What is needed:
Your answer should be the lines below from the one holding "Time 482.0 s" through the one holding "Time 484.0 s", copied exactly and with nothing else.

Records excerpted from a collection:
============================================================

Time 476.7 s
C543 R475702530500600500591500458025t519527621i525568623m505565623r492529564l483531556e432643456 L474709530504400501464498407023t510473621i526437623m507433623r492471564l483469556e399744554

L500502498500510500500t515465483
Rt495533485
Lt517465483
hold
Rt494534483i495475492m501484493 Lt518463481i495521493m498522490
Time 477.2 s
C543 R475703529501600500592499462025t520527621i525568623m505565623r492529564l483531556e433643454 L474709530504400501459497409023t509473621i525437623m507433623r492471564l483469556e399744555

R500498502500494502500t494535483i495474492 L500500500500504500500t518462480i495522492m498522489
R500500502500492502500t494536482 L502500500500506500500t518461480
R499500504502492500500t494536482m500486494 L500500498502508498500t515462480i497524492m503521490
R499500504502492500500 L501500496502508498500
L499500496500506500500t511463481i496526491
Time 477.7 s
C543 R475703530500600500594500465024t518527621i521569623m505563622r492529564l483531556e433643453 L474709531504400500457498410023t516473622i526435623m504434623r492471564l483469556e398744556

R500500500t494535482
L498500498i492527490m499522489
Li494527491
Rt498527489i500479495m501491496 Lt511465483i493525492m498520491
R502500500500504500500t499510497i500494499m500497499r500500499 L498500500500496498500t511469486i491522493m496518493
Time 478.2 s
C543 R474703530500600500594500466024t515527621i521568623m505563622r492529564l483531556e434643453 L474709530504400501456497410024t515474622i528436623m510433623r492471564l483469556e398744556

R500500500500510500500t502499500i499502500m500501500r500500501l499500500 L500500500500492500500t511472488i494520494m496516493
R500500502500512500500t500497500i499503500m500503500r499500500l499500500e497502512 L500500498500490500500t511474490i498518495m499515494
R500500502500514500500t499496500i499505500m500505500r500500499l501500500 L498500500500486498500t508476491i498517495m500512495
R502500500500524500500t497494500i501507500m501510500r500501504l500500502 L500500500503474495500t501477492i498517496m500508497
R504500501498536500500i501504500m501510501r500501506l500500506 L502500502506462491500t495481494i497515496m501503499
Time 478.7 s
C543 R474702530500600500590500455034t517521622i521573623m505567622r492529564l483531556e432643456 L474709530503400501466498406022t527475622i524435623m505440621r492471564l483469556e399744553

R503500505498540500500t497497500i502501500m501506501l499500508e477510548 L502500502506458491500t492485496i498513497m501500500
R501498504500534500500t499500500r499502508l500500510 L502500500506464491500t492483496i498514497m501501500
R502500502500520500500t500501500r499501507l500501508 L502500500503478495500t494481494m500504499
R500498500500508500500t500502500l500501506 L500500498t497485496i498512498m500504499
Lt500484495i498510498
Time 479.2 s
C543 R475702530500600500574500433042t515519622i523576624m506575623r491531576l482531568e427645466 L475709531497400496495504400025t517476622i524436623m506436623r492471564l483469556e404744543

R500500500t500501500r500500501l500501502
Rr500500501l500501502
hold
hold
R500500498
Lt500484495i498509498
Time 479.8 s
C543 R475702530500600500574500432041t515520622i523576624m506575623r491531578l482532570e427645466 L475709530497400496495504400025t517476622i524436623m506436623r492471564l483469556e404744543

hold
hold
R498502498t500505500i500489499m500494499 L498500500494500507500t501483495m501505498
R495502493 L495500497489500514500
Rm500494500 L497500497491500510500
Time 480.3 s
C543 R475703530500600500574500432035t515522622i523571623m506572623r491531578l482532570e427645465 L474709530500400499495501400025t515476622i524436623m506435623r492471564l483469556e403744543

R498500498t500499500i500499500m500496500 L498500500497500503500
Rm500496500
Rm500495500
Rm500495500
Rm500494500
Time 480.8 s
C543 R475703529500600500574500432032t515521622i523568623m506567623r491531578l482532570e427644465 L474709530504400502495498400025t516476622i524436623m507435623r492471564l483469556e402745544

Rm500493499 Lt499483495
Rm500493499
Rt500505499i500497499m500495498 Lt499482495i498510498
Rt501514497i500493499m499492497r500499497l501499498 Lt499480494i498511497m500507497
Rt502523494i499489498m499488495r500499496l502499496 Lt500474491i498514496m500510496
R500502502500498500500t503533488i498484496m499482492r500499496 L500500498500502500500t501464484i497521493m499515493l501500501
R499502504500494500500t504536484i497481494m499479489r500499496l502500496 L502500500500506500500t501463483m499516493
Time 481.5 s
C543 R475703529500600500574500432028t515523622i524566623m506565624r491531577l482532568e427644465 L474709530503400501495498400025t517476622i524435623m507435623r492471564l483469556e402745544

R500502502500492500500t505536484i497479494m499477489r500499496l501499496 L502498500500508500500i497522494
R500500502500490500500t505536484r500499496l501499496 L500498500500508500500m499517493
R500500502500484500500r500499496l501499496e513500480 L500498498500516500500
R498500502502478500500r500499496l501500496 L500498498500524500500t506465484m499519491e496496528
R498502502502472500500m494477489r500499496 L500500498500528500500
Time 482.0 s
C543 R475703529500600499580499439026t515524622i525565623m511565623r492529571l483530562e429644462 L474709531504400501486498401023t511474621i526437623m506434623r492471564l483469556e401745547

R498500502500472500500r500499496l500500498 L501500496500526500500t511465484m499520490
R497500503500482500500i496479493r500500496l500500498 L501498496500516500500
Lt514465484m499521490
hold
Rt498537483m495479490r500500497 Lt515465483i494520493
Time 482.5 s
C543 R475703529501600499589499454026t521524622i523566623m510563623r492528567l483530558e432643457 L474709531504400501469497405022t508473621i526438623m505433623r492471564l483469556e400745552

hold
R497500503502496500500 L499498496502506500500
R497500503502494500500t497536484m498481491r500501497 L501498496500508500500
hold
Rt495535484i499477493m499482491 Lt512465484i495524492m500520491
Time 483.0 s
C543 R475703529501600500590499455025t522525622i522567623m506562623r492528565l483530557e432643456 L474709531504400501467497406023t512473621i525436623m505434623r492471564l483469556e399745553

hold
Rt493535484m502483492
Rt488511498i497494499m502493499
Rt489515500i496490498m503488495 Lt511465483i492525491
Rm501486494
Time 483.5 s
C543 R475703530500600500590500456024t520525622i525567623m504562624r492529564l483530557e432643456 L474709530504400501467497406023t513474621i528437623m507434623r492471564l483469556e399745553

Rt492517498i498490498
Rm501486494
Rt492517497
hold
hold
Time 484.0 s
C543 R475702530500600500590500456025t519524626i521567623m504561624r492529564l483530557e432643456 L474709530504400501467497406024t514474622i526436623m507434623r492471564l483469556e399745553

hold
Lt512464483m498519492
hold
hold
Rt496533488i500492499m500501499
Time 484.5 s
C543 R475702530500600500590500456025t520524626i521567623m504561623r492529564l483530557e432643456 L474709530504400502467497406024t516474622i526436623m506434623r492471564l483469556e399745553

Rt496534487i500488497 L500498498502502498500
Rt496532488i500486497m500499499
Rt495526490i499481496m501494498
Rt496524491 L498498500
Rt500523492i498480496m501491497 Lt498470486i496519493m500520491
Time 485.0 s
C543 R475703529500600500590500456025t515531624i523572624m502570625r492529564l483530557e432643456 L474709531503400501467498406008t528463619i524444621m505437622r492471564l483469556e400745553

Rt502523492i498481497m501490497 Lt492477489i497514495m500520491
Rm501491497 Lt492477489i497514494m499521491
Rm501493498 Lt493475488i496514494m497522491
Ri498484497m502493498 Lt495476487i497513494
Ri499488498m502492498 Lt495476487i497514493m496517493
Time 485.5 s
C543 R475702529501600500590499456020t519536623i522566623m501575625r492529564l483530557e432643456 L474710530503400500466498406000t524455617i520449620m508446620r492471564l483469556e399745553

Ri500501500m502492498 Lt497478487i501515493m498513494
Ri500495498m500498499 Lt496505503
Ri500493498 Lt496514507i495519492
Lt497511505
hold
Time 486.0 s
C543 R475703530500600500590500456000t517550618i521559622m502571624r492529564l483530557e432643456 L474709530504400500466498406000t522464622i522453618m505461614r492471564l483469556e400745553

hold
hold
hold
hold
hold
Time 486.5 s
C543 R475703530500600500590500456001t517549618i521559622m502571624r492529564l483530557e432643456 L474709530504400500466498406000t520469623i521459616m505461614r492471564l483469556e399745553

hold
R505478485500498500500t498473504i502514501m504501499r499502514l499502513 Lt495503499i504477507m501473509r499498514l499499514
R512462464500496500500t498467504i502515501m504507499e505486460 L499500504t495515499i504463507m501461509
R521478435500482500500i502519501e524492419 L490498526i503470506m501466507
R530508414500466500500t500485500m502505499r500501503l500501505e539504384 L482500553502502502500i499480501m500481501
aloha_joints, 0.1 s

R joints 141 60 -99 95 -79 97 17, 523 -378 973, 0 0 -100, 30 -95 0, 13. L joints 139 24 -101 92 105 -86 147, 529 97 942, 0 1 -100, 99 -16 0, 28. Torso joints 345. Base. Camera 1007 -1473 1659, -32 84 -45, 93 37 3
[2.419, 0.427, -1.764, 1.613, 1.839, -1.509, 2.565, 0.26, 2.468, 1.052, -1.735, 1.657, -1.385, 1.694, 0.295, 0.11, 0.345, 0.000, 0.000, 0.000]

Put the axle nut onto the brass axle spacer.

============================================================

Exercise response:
Time 482.0 s
C543 R475703529500600499580499439026t515524622i525565623m511565623r492529571l483530562e429644462 L474709531504400501486498401023t511474621i526437623m506434623r492471564l483469556e401745547

R498500502500472500500r500499496l500500498 L501500496500526500500t511465484m499520490
R497500503500482500500i496479493r500500496l500500498 L501498496500516500500
Lt514465484m499521490
hold
Rt498537483m495479490r500500497 Lt515465483i494520493
Time 482.5 s
C543 R475703529501600499589499454026t521524622i523566623m510563623r492528567l483530558e432643457 L474709531504400501469497405022t508473621i526438623m505433623r492471564l483469556e400745552

hold
R497500503502496500500 L499498496502506500500
R497500503502494500500t497536484m498481491r500501497 L501498496500508500500
hold
Rt495535484i499477493m499482491 Lt512465484i495524492m500520491
Time 483.0 s
C543 R475703529501600500590499455025t522525622i522567623m506562623r492528565l483530557e432643456 L474709531504400501467497406023t512473621i525436623m505434623r492471564l483469556e399745553

hold
Rt493535484m502483492
Rt488511498i497494499m502493499
Rt489515500i496490498m503488495 Lt511465483i492525491
Rm501486494
Time 483.5 s
C543 R475703530500600500590500456024t520525622i525567623m504562624r492529564l483530557e432643456 L474709530504400501467497406023t513474621i528437623m507434623r492471564l483469556e399745553

Rt492517498i498490498
Rm501486494
Rt492517497
hold
hold
Time 484.0 s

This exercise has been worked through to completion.